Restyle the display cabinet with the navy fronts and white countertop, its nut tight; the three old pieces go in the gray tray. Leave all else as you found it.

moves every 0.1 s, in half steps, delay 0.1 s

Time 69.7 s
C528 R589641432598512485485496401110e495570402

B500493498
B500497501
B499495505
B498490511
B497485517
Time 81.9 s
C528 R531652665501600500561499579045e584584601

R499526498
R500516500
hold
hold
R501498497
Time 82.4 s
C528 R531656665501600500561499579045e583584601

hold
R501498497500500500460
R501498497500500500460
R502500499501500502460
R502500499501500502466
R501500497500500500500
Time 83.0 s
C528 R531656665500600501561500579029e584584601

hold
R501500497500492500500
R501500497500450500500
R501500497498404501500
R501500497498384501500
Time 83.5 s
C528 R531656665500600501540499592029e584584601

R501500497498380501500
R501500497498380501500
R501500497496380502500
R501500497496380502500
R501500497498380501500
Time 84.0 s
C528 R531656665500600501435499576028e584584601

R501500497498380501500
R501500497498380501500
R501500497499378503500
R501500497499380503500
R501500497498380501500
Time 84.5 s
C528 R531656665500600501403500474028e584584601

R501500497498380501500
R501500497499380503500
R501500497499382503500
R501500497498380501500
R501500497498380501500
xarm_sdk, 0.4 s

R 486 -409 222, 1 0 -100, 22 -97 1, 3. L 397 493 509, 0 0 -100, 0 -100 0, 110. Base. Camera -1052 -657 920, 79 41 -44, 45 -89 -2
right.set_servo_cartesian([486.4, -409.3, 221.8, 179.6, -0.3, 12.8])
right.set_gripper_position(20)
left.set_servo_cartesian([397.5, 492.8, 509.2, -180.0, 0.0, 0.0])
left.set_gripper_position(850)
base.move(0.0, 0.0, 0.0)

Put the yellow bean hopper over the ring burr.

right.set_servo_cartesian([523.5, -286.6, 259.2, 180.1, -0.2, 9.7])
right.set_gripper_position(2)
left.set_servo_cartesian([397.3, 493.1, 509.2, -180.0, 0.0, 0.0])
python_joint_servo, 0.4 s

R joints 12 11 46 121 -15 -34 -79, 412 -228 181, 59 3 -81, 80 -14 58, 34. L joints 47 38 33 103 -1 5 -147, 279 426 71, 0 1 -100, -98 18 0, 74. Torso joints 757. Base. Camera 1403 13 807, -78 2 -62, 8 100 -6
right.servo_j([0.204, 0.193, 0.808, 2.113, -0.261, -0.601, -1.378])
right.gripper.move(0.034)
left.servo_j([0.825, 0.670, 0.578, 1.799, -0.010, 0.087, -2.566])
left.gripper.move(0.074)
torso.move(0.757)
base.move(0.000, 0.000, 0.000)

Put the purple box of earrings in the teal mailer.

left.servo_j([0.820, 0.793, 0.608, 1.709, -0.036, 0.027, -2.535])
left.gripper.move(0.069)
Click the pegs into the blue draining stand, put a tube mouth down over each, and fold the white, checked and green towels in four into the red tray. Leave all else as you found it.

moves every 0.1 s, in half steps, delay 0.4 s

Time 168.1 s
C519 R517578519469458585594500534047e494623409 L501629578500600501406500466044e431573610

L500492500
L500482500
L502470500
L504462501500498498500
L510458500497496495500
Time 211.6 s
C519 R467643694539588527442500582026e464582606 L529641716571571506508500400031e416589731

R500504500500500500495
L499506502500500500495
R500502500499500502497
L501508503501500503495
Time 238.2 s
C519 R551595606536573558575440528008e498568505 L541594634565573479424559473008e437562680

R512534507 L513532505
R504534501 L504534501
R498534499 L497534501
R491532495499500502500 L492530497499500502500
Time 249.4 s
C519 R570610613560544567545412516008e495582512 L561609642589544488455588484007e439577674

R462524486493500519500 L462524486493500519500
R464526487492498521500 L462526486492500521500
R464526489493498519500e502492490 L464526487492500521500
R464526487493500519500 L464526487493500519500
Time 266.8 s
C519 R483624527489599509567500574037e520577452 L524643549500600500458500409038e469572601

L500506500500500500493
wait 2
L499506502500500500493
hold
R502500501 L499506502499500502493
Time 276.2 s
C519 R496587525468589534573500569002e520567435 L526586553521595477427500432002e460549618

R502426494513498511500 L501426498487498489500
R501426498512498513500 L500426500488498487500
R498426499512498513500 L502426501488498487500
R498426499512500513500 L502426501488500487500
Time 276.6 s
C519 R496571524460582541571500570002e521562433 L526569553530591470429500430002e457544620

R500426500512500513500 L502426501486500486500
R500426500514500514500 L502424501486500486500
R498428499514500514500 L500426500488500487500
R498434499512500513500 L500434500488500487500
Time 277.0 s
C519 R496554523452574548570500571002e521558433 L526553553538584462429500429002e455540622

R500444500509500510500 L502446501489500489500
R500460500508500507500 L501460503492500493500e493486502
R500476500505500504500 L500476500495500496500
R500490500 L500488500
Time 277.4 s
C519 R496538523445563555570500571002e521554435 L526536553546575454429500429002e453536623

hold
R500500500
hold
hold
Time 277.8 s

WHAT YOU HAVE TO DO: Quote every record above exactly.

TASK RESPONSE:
Restyle the display cabinet with the navy fronts and white countertop, its nut tight; the three old pieces go in the gray tray. Leave all else as you found it.

moves every 0.1 s, in half steps, delay 0.1 s

Time 69.7 s
C528 R589641432598512485485496401110e495570402

B500493498
B500497501
B499495505
B498490511
B497485517
Time 81.9 s
C528 R531652665501600500561499579045e584584601

R499526498
R500516500
hold
hold
R501498497
Time 82.4 s
C528 R531656665501600500561499579045e583584601

hold
R501498497500500500460
R501498497500500500460
R502500499501500502460
R502500499501500502466
R501500497500500500500
Time 83.0 s
C528 R531656665500600501561500579029e584584601

hold
R501500497500492500500
R501500497500450500500
R501500497498404501500
R501500497498384501500
Time 83.5 s
C528 R531656665500600501540499592029e584584601

R501500497498380501500
R501500497498380501500
R501500497496380502500
R501500497496380502500
R501500497498380501500
Time 84.0 s
C528 R531656665500600501435499576028e584584601

R501500497498380501500
R501500497498380501500
R501500497499378503500
R501500497499380503500
R501500497498380501500
Time 84.5 s
C528 R531656665500600501403500474028e584584601

R501500497498380501500
R501500497499380503500
R501500497499382503500
R501500497498380501500
R501500497498380501500
xarm_sdk, 0.4 s

R 486 -409 222, 1 0 -100, 22 -97 1, 3. L 397 493 509, 0 0 -100, 0 -100 0, 110. Base. Camera -1052 -657 920, 79 41 -44, 45 -89 -2
right.set_servo_cartesian([486.4, -409.3, 221.8, 179.6, -0.3, 12.8])
right.set_gripper_position(20)
left.set_servo_cartesian([397.5, 492.8, 509.2, -180.0, 0.0, 0.0])
left.set_gripper_position(850)
base.move(0.0, 0.0, 0.0)

Put the yellow bean hopper over the ring burr.

right.set_servo_cartesian([523.5, -286.6, 259.2, 180.1, -0.2, 9.7])
right.set_gripper_position(2)
left.set_servo_cartesian([397.3, 493.1, 509.2, -180.0, 0.0, 0.0])
python_joint_servo, 0.4 s

R joints 12 11 46 121 -15 -34 -79, 412 -228 181, 59 3 -81, 80 -14 58, 34. L joints 47 38 33 103 -1 5 -147, 279 426 71, 0 1 -100, -98 18 0, 74. Torso joints 757. Base. Camera 1403 13 807, -78 2 -62, 8 100 -6
right.servo_j([0.204, 0.193, 0.808, 2.113, -0.261, -0.601, -1.378])
right.gripper.move(0.034)
left.servo_j([0.825, 0.670, 0.578, 1.799, -0.010, 0.087, -2.566])
left.gripper.move(0.074)
torso.move(0.757)
base.move(0.000, 0.000, 0.000)

Put the purple box of earrings in the teal mailer.

left.servo_j([0.820, 0.793, 0.608, 1.709, -0.036, 0.027, -2.535])
left.gripper.move(0.069)
Click the pegs into the blue draining stand, put a tube mouth down over each, and fold the white, checked and green towels in four into the red tray. Leave all else as you found it.

moves every 0.1 s, in half steps, delay 0.4 s

Time 168.1 s
C519 R517578519469458585594500534047e494623409 L501629578500600501406500466044e431573610

L500492500
L500482500
L502470500
L504462501500498498500
L510458500497496495500
Time 211.6 s
C519 R467643694539588527442500582026e464582606 L529641716571571506508500400031e416589731

R500504500500500500495
L499506502500500500495
R500502500499500502497
L501508503501500503495
Time 238.2 s
C519 R551595606536573558575440528008e498568505 L541594634565573479424559473008e437562680

R512534507 L513532505
R504534501 L504534501
R498534499 L497534501
R491532495499500502500 L492530497499500502500
Time 249.4 s
C519 R570610613560544567545412516008e495582512 L561609642589544488455588484007e439577674

R462524486493500519500 L462524486493500519500
R464526487492498521500 L462526486492500521500
R464526489493498519500e502492490 L464526487492500521500
R464526487493500519500 L464526487493500519500
Time 266.8 s
C519 R483624527489599509567500574037e520577452 L524643549500600500458500409038e469572601

L500506500500500500493
wait 2
L499506502500500500493
hold
R502500501 L499506502499500502493
Time 276.2 s
C519 R496587525468589534573500569002e520567435 L526586553521595477427500432002e460549618

R502426494513498511500 L501426498487498489500
R501426498512498513500 L500426500488498487500
R498426499512498513500 L502426501488498487500
R498426499512500513500 L502426501488500487500
Time 276.6 s
C519 R496571524460582541571500570002e521562433 L526569553530591470429500430002e457544620

R500426500512500513500 L502426501486500486500
R500426500514500514500 L502424501486500486500
R498428499514500514500 L500426500488500487500
R498434499512500513500 L500434500488500487500
Time 277.0 s
C519 R496554523452574548570500571002e521558433 L526553553538584462429500429002e455540622

R500444500509500510500 L502446501489500489500
R500460500508500507500 L501460503492500493500e493486502
R500476500505500504500 L500476500495500496500
R500490500 L500488500
Time 277.4 s
C519 R496538523445563555570500571002e521554435 L526536553546575454429500429002e453536623

hold
R500500500
hold
hold
Time 277.8 s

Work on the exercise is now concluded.